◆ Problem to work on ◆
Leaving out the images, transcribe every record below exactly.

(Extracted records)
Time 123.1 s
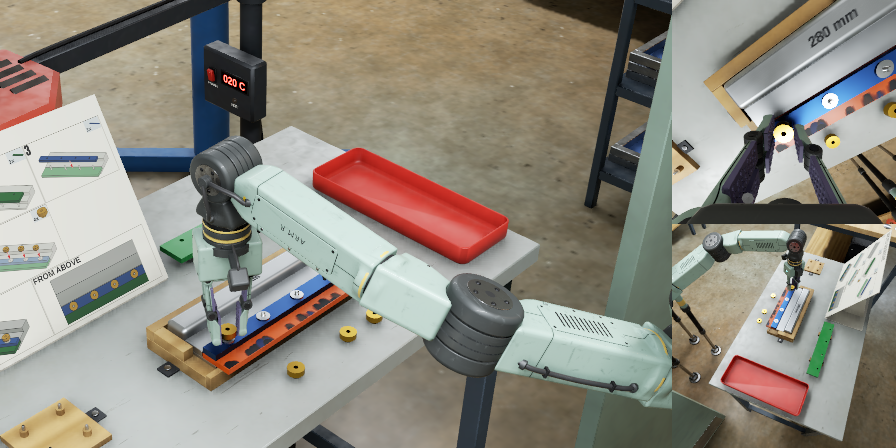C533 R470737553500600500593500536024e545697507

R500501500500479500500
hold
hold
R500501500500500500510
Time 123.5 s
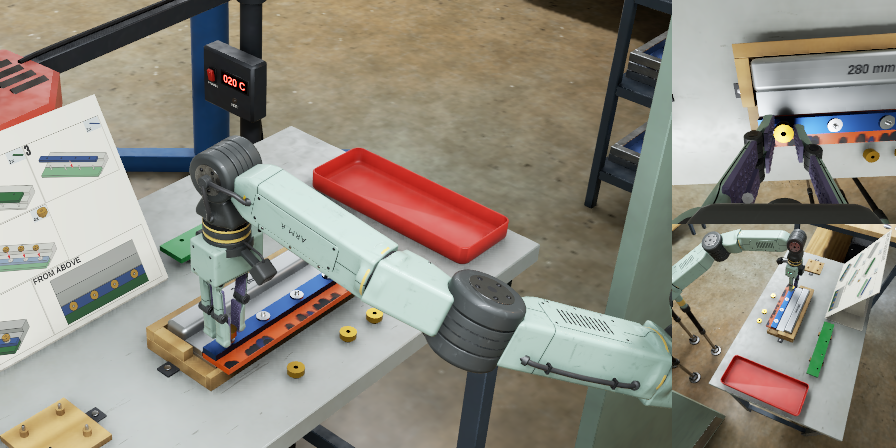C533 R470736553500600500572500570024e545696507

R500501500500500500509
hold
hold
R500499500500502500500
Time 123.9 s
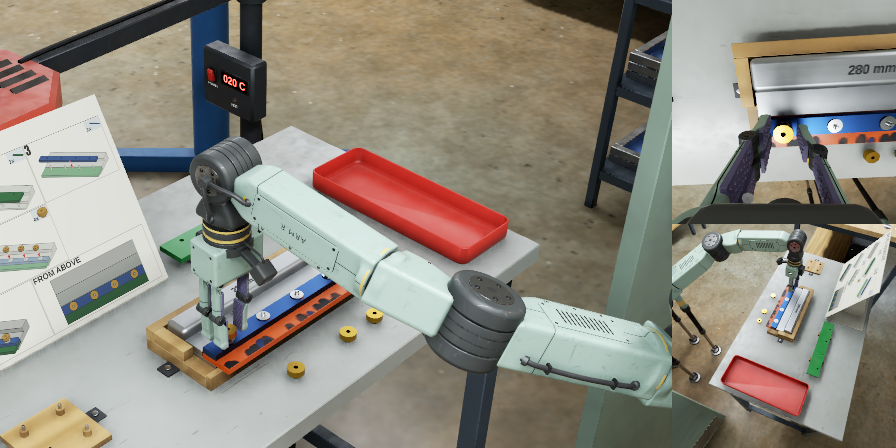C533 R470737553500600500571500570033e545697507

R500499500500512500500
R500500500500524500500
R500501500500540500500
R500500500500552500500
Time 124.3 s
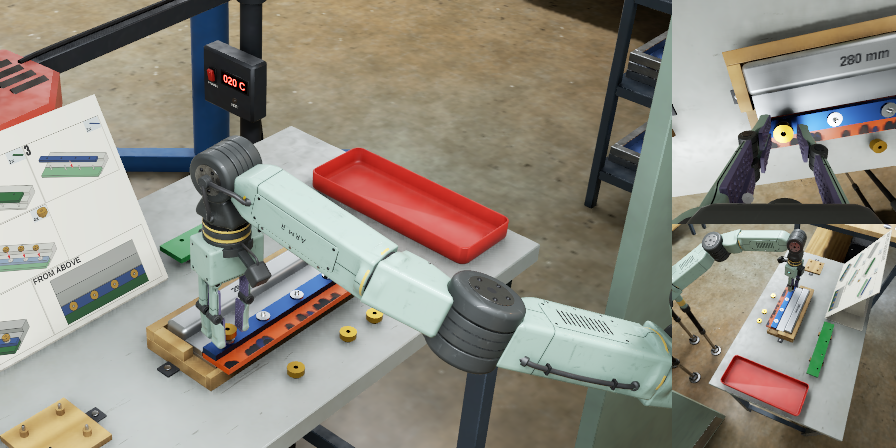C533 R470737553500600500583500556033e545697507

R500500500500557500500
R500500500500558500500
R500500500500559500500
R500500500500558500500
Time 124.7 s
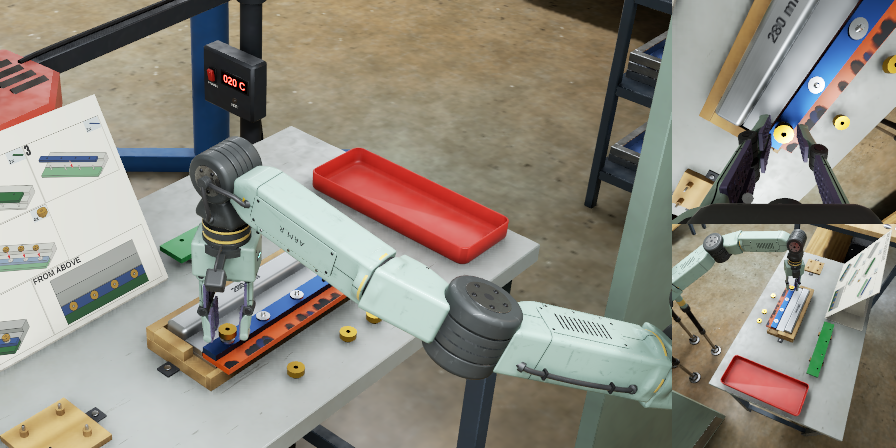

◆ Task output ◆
Time 123.1 s
C533 R470737553500600500593500536024e545697507

R500501500500479500500
hold
hold
R500501500500500500510
Time 123.5 s
C533 R470736553500600500572500570024e545696507

R500501500500500500509
hold
hold
R500499500500502500500
Time 123.9 s
C533 R470737553500600500571500570033e545697507

R500499500500512500500
R500500500500524500500
R500501500500540500500
R500500500500552500500
Time 124.3 s
C533 R470737553500600500583500556033e545697507

R500500500500557500500
R500500500500558500500
R500500500500559500500
R500500500500558500500
Time 124.7 s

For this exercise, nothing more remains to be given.